Ackley’s response bordered on a petulant sulk. “Yes. You do.”
The Ark was beginning to burgeon rapidly, the long white keel stretching away into the dark, its length cluttered by irregular protuberances and bulges: modules, cargo containers, electronics arrays. But looming closest were great oblongs and spheres, like an onrushing agglomeration of planetoids and moonlets on a collision course….
A gentle counter-boost began to tug at them. The terrifying speed of their approach became merely shocking, then alarming, then swift, and finally, leisurely. They floated toward the clutch of white metal moonlets that were the great ship’s inertial fusion ignition chambers and the smaller nodules that held fuel and other volatiles.
Ackley stared forward, past them. “Where is the Great Ring of the early settlement stories?”
Harrod shrugged, glancing at the distant bow of the Ark. “The habitation ring was destroyed.”
“Destroyed? By what?”
“By war. What else?” What else, indeed? Savage internecine strife was the only cultural constant that limped through the tattered chronicles of all five prior Exodates. It was the sole reason for the Rite of Exile: the Rite was a pressure valve, an alternative to self-inflicted annihilation. It also unfailingly propagated a new wave of expelled pariahs, who staggered to yet another system to begin the cycle again. Indeed, Harrod was tempted to wonder if the Houses, now descended from five-time losers, must therefore contain a genetic flaw that not only predisposed them to intemperate ruin, but also kept them from learning to change.
Ackley had been studying the immense craft. “And since the war—?”
“Since then, the Ark and its tug-tenders”—small, distant specks, following the same high orbital track, but to port and starboard respectively—“have been abandoned, secured for long-term storage.”
“But why? The ship’s technology—”
“The ship’s technology is why, except for a small, automated monitoring station, it has remained off-limits. The Houses could not agree on how to share its advanced machinery.”
“And they are still unable to do so, after three and a half centuries—of course.”
Harrod smiled. “Of course.” According to records of the prior Exodates, collaborative use of an Ark was rare. Agreement arose on the matter only when the ship was needed as a garbage scow, to haul the latest batch of undesirables to a still further refuse heap in the stars. And, being the product of that long string of genetic disposal missions, being repeatedly orphaned by gulfs of time and space and strife, the Houses had forgotten their own roots, their true home world. Which, Harrod conjectured, was probably the first and last place that humans had known stability, acceptance, unity with their fellows.

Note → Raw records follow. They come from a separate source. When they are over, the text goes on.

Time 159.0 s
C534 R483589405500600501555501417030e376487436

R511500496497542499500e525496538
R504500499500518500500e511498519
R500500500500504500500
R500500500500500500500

Ackley had his palmtop computer out. “So, what are we looking for?” He stared up at the six immense thrust bells, arranged in three pods of two engines each.

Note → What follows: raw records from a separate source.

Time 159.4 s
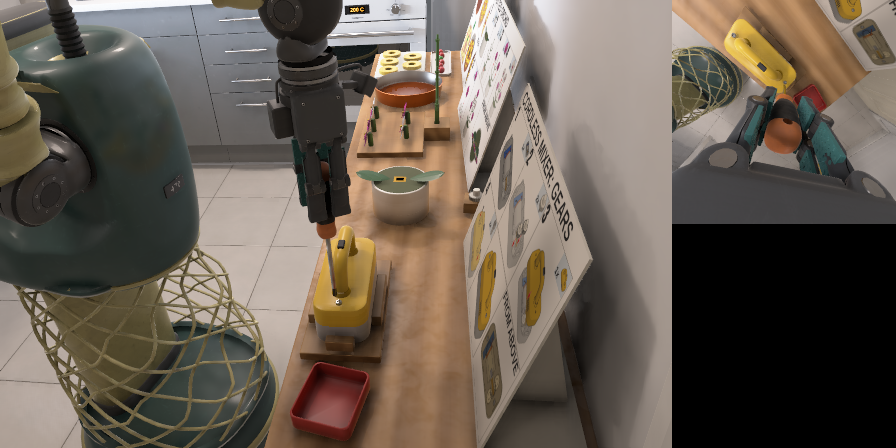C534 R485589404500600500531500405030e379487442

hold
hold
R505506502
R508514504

“Micrometeoroid damage to the bells and their housing—an easy task, compared to our internal surveys of them.”
“Where we will be assessing …?”
“Primarily, the condition of the laser ignition chambers. We must anticipate complete rebuilds of half the systems, and major maintenance upon all the rest.”

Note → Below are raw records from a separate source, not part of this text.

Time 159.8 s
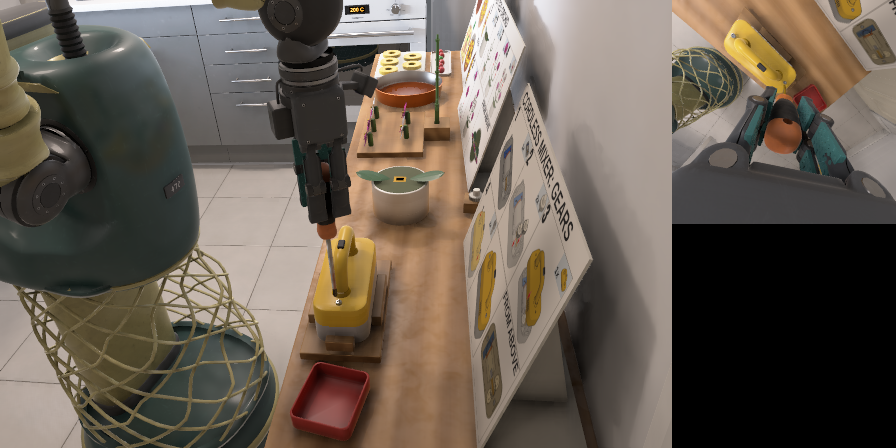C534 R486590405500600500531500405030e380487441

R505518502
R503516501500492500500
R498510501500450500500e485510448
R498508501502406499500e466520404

“Even though they’ve been stored in a bath of inert gases?”
Harrod glanced at the younger man. “Three hundred fifty years is a very long time.”
Ackley shrugged. “What else?”
“The mothballing manifest indicates that several cartridges of the deuterium ignition cells—the hohlraums—were stored along with the engines, to provide examples for later reproduction. We will need to be very careful handling the hohlraums: it is unlikely we could produce enough in time without exact models to copy.”
As they moved past the vaguely spheroid ignition chambers capping each of the thrust bells, they passed a black plate, transfixed by the keel of the ship. Ackley stared at it. “That shielding seems to be very light.”